Abstract

 
 
 
 Purpose: To explore the anticancer mechanistic aspect of thiophene derivatives via targeting Polo like kinase 1 (PLK1).
 Methods: The PLK1 enzyme is primarily expressed in cancer cells, and blocking its active site is one of the plausible ways to target cancer. Thus, in the present study, the thiophene derivatives were tested against PLK1 by molecular docking approach.
 Results: Thiophene derivatives, named 8A, 8B and 14, exhibited better interactions with PLK1 active site than the positive control, doxorubicin. Molecular docking experiments revealed that 8A, 8B and 14 interacted efficiently with PLK1, and demonstrated binding energy and inhibition constant scores of ꞌ- 8.02 kcal/mol and 1.33 μMꞌ, ꞌ-8.65 kcal/mol and 0.454 μMꞌ and ꞌ-8.33 kcal/mol and 0.788 μMꞌ, respectively. In contrast, doxorubicin-PLK1 interaction had binding energy of -7.95 kcal/mol and inhibition constant of 2.75 μM.

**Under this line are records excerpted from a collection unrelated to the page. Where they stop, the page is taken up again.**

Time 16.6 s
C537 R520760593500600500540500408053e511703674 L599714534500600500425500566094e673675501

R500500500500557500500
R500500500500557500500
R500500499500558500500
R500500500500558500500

 Conclusion: These results predict that thiophene derivatives 8A, 8B and 14 might exert anticancer effect by inhibiting PLK1 activity. Although, wet lab experiments are required to validate the data, however, these results may pave the way for the development of novel PLK1 inhibitors for anticancer therapy.
 
 
 
Highlights
Cancer is a major health concern globally, and a major cause of mortality in the United States [1]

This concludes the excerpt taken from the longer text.